US RETAIL SALES (FRI): Januaryʼs retail gross sales information might be weighed in opposition to indicators of resilient client spending firstly of the 12 months. BofAʼs client checkpoint information confirmed complete card spending rose 2.6% Y/Y in January, versus 1.8% Y/Y in its December report, marking the strongest tempo in practically two years regardless of weather-related disruptions. The financial institution flagged persistent incomebased divergence in spending and wage progress, warning of a “Ok” form between higher- and middle-income households, alongside the prevailing hole with lower-income teams. It mentioned households have been broadly adaptive and financially steady, navigating affordability pressures by buying and selling down, sustaining elevated financial savings and drawing on obtainable borrowing capability. Greater tax refunds are additionally seen as a possible near-term help for client spending.

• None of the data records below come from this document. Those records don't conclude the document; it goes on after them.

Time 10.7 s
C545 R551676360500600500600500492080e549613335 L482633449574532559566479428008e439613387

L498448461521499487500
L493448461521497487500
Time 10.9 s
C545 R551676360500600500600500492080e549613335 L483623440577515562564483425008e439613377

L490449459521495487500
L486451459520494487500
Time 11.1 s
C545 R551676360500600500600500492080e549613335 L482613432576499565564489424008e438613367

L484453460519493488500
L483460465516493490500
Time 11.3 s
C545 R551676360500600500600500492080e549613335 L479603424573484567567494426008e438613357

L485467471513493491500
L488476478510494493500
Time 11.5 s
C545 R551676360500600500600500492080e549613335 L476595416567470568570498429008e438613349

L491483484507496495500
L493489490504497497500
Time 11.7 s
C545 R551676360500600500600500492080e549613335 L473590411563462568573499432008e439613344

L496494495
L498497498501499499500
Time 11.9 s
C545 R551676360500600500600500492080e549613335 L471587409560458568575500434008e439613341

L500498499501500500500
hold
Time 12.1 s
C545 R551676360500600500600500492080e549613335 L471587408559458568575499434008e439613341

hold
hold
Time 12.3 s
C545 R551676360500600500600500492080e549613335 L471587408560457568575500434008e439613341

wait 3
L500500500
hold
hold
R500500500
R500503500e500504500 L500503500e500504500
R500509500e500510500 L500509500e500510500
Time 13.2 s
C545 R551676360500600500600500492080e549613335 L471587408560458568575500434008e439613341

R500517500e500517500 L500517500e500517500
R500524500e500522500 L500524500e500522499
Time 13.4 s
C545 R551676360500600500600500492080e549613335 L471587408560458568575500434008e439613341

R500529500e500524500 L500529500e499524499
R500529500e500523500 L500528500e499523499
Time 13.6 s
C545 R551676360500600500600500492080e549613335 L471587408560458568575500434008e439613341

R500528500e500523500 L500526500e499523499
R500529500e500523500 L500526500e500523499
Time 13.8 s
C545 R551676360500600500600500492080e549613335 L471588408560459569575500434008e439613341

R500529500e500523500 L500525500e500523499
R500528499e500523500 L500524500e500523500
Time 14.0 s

US JOBS REPORT (FRI): The February jobs report might be regarded to to see whether or not Januaryʼs stronger-than-expected 130k payroll achieve and the drop in unemployment to 4.3% marked a turning level, or was a one-off. Consensus expectations are for payroll progress of 70-90k, above the estimated 50k breakeven tempo. Some analysts anticipate unemployment to edge increased, citing potential volatility within the family survey after Januaryʼs surge in employment, whereas the Chicago Fedʼs February labour market indicators mannequin is monitoring unemployment at 4.28%, broadly consistent with Januaryʼs official 4.3% charge. Weekly preliminary jobless claims have been regular over the comparable survey durations, whereas persevering with claims rose barely. The Convention Board reported a modest enchancment in labour market perceptions, with the labour market differential rising. On coverage, Fed officers view the labour market as steady and resilient, having cooled steadily and now displaying indicators of stabilising. With unemployment low, layoffs subdued and vacancies regular, officialsʼ focus seems to have shifted extra in the direction of inflation dynamics. A number of have careworn the necessity for clearer proof that worth pressures, significantly in core companies, are returning to focus on earlier than contemplating additional charge cuts.